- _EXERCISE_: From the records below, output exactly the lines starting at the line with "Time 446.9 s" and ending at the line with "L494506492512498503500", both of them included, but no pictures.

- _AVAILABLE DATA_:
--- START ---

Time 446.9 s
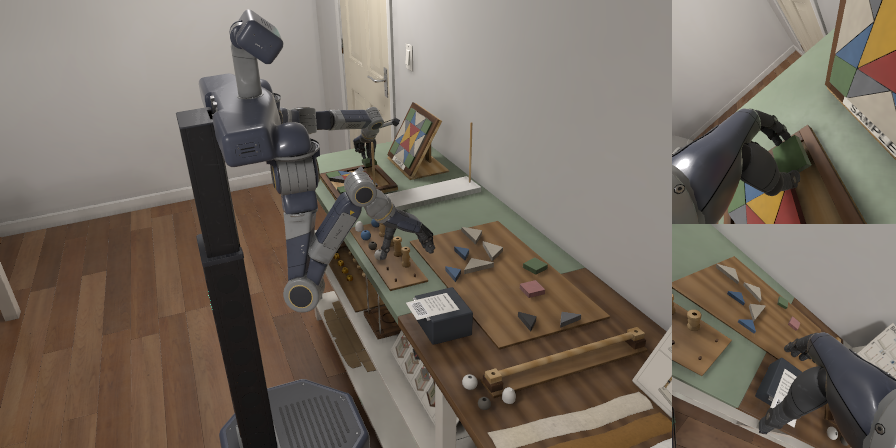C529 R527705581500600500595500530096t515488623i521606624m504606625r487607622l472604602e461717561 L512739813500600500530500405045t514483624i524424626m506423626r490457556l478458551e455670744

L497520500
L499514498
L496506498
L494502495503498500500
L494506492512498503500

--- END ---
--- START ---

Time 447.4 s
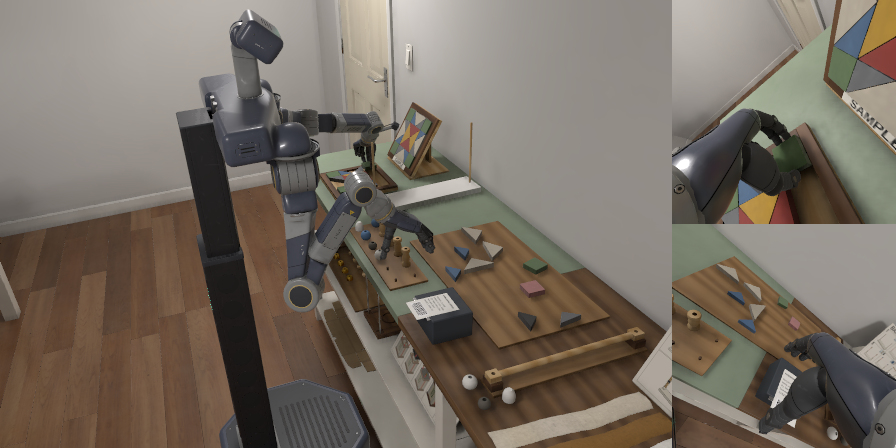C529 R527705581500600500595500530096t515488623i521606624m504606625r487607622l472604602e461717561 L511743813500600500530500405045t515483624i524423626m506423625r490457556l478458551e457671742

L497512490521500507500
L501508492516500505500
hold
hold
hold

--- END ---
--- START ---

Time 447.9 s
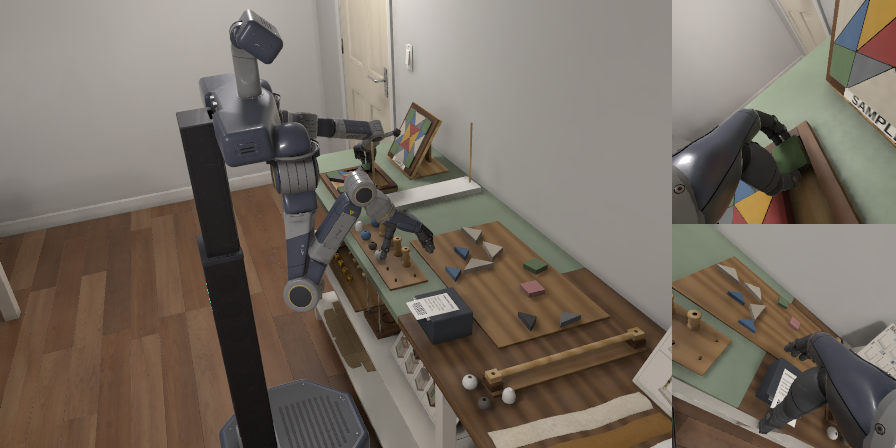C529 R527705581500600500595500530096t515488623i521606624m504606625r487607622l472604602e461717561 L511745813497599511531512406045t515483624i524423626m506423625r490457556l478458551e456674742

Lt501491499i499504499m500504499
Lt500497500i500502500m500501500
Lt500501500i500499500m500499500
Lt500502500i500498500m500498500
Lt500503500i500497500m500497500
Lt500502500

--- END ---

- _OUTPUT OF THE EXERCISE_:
Time 446.9 s
C529 R527705581500600500595500530096t515488623i521606624m504606625r487607622l472604602e461717561 L512739813500600500530500405045t514483624i524424626m506423626r490457556l478458551e455670744

L497520500
L499514498
L496506498
L494502495503498500500
L494506492512498503500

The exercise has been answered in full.